报告主题：Ecological and evolutionary drivers of antimicrobial resistance in the environment

主讲人：Uli Klümper（德累斯顿工业大学）

主持人：李猛教授

时 间：2024年11月08日周五15：00

地 点：深圳大学致知楼706

嘉宾简介：

Dr. Klümper’s main research focus is on understanding the proliferation of antimicrobial resistance in the environment with a specific focus on the underlying ecological and evolutionary processes involved. He is specifically interested in the spread and selection dynamics of antibiotic resistance genes and plasmids in complex bacterial communities and the environmental drivers that cause changes in their abundance in the environments. To identify such drivers, he has developed several state-of-the-art microbiological and molecular methods to quantify plasmid transfer and the mobility of antibiotic resistance genes. His particular focus in recent years has been how maintaining environmental microbiome diversity can serve as a barrier to the spread of antimicrobial resistance.

报告摘要：

Limiting the spread of AMR in the environment requires an understanding of the existing environmental dispersal barriers. During the last century environmental microbiomes have constantly been subjected to invasion events by antimicrobial resistant bacteria (ARB) and their associated resistance genes (ARGs) which have been enriched or released through anthropogenic activities. For an invasion process to be successful the invader has to overcome the biotic resilience towards invasion of the habitat, a process that is becoming more difficult with increasing biodiversity. The capacity to exploit the resources provided by a given habitat is enhanced when communities exhibit a greater diversity, which, in turn, reduces the opportunities for invaders, leading to a lower persistence of the invading organisms. Putting these observations into the context of AMR dissemination, it is reasonable to assume that - as any invader - ARB reaching a natural community may persist longer when the biodiversity of the indigenous community is low, in turn increasing the chance of horizontal gene transfer of the carried ARGs to the indigenous community. Reciprocally, high microbial diversity could serve as a long-term barrier towards invasion by ARB and ARGs.

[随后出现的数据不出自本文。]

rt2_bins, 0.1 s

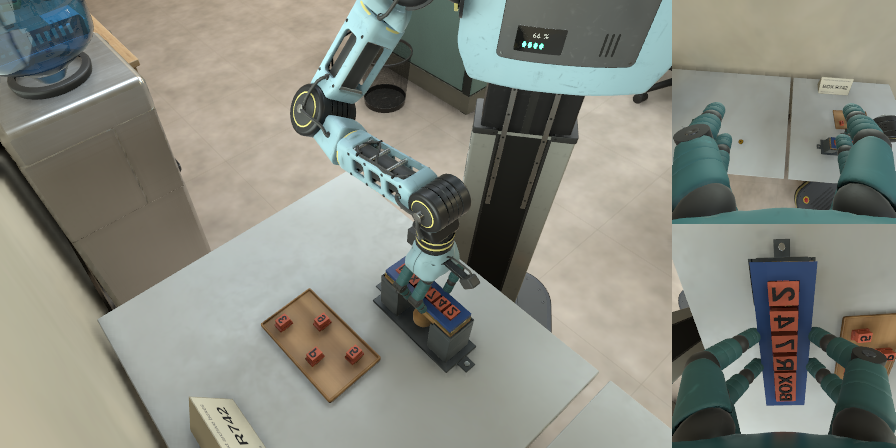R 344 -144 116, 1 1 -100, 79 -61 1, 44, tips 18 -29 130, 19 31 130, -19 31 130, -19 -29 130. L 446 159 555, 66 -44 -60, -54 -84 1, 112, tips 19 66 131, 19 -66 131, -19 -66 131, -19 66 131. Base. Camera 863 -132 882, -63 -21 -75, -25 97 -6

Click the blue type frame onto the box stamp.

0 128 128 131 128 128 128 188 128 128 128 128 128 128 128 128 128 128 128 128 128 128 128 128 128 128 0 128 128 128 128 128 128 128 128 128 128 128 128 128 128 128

In our recent studies we were able to demonstrate that microbial diversity can indeed serve as the proposed barrier towards AMR proliferation in the environment. It can limit the short-term and long-term invasion of AMR bacteria into environmental soil and river biofilm communities. In addition, we were able to proof that the cost of harbouring a resistance gene are increased in complex community context, hence limiting the persistence of successfully invading ARGs.